Good Grief! Tears Have Heart

August 8th, 2011

There is an awesome episode of the TV Sitcom The Office about grief counseling, when a former manager dies. Michael Scott gathers the staff together and describes his feelings in graphic detail.

It feels like somebody took my heart, and dropped it into a bucket of boiling tears. And at the same time, somebody else is hitting my soul in the crotch with a frozen sledgehammer. And then a third guy walks in and starts punching me in the grief bone, and I am crying, and nobody can hear me, because I am terribly, terribly, terribly…… alone.

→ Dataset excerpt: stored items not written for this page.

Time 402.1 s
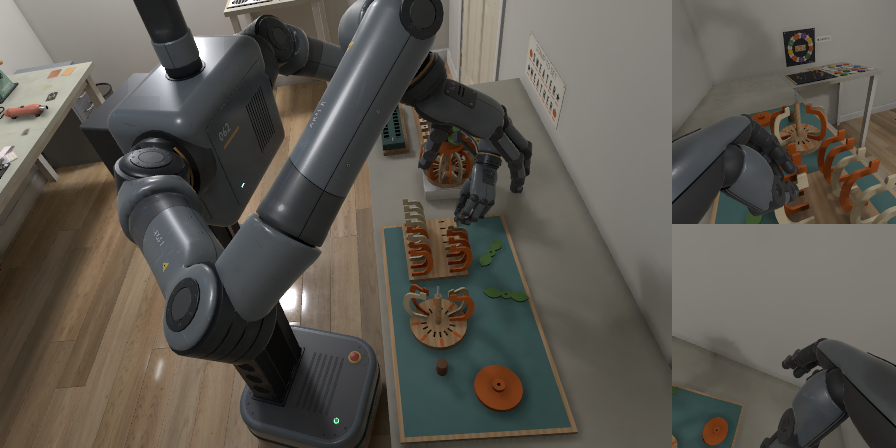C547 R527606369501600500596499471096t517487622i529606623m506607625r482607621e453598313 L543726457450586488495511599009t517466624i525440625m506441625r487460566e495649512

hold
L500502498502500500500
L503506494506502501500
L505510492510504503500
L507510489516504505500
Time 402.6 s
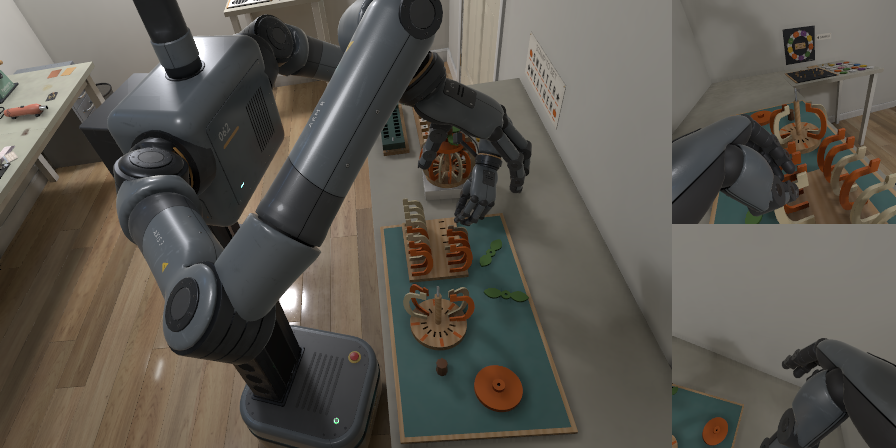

Michael feels like no one is taking his loss seriously. After all, it is all about HIM. In a rare moment of insight, he says, “There is such a thing as good grief. Just ask Charlie Brown.”

He’s right. There IS such a thing as good grief. Discerning the healthiest way to “do grief” is important because we all experience it at some point. To live is to change. To change is to grow. To grow is to experience growing pains. At times, it may even feel like you are being pulled up by the roots and turned upside down. As much as you feel like numbing the pain, or running away to hide, stay with it. Grief holds treasures. Your richest potential exists in the under soil, beneath the circumstances, deep in the cells of who you are at your essence. Change and grief are unearthing your highest potential.

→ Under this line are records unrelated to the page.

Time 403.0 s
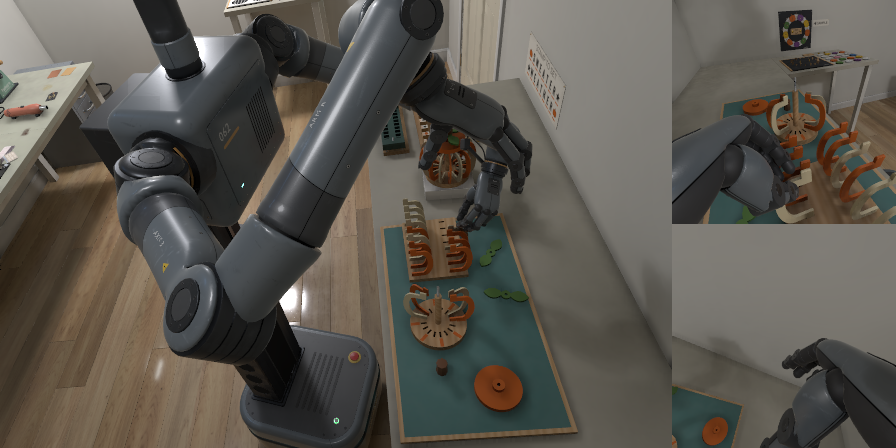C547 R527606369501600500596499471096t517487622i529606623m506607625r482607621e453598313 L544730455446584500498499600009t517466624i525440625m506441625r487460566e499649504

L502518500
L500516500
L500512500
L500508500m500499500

Staying with pain is the first truth of good grief. Like the kid’s rhyme about the bear hunt, you can’t go over it, you can’t go around it and you can’t go under it. You have to go through grief. Whether it is the loss of a family member or friend, the loss of a dream or any significant life change, go through it rather than trying to go around it. If you go around it, it will linger in the shadows of your psyche, and will likely come back to haunt you at some later time and in some destructive way. The same is true for supporting someone else who is grieving. As much as you might wish you could take away their pain, you also know that their pain is part of their unique life experience. You couldn’t take that opportunity for growth away from them, even if you had the power to do so.

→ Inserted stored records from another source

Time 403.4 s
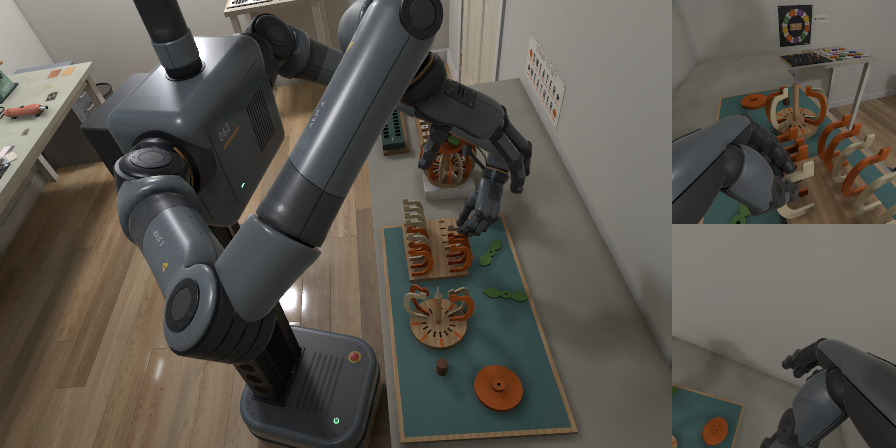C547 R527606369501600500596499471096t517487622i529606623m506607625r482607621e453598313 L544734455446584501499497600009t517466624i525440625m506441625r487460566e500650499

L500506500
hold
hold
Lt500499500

Dr Paul Brand was a missionary doctor last century who pioneered new understanding and treatment of leprosy. He arrived home exhausted after a trip to London. As he took his shoes off, he discovered that there was no feeling in his heel. His extensive knowledge of, and experience with, leprosy made him terrified that he had caught the disease. He pricked his heel with a pin, but felt nothing. He pushed the pin deeper until he drew blood, but still felt no pain. He lay in bed that night certain that he had contracted leprosy. He imagined his life with leprosy, separated from family and friends, living as a social outcast. When he woke in the morning, he tried one more time to prick his heel with a pin. This time he clearly felt it. He yelled loudly. He felt the pain and now knew that he didn’t have leprosy. What a relief. From then on, every time he suffered an injury or any sort of pain, he said, “Thank God for pain!”

He later wrote a book called, “Pain; the Gift Nobody Wants.” One of Brand’s major accomplishments was a new understanding of leprosy. Leprosy doesn’t make your limbs fall off as people used to believe. It damages the nerves so that pain signals are not sent to the brain. Because the brain doesn’t register the pain, it doesn’t send messages to change your behavior, like taking your hand off a hot surface. The big issue with leprosy is self inflicted damage from not feeling pain, and secondary infections.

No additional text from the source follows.